Chapter 30, Problem 65PQ

(a)

To determine

Find the force per unit length exerted on wire A.

Answer to Problem 65PQ

The force per unit length exerted on wire A is $\left(1.04\times {10}^{-6}\widehat{i}-5.39\times {10}^{-6}\widehat{j}\right)\text{N}/\text{m}$.

Explanation of Solution

The curent flowing in all the wires is in the same direction. Therefore, the wires will be attracted towards each other.

The forces acting on the wire A due to the current in the wire B and wire C are as shown below.

Write the expression for force exerted on wire A due to current in wire C as.

    ${\overrightarrow{F}}_{CA}=\frac{{\mu }_0{I}_A{I}_C}{2\pi r}$                                                                                                  (I)

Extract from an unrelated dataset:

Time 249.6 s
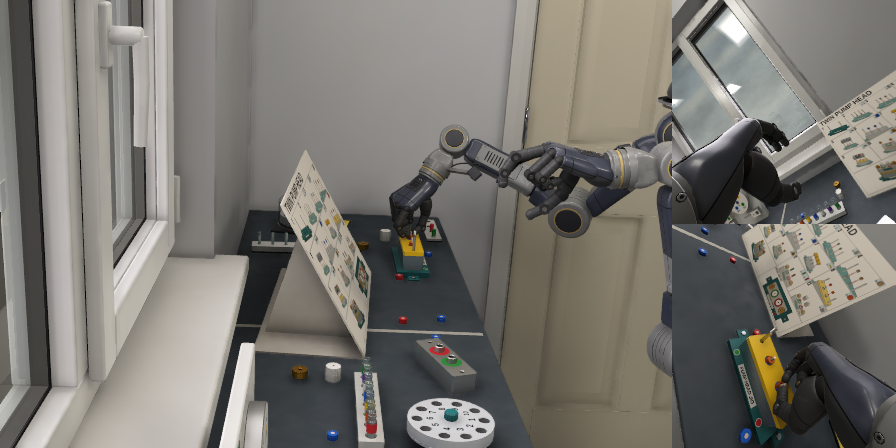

Here, $I_A$ is current in wire A, $I_C$ is current in wire C, ${\mu }_0$ is the permeability, $r$ is the distance between the wires, ${\overrightarrow{F}}_{CA}$ is force acting on wire A due to wire C.

Write the expression for force exerted on wire A due to current in wire B as.

    ${\overrightarrow{F}}_{BA}=\frac{{\mu }_0{I}_A{I}_B}{2\pi r}$                                                                                                 (II)

Here, $I_B$ is current in wire $B$  and ${\overrightarrow{F}}_{BA}$ is force acting on wire A due to wire B.

The components of the forces ${\overrightarrow{F}}_{CA}$ and ${\overrightarrow{F}}_{BA}$ along the X-axis and Y-axis are given as.

Write the expression for component of the forces along the X-axis as.

  ${\overrightarrow{F}}_x=\left({\overrightarrow{F}}_{CA}\sin \frac{\theta }{2}-{\overrightarrow{F}}_{BA}\sin \frac{\theta }{2}\right)\widehat{i}$                                                                     (III)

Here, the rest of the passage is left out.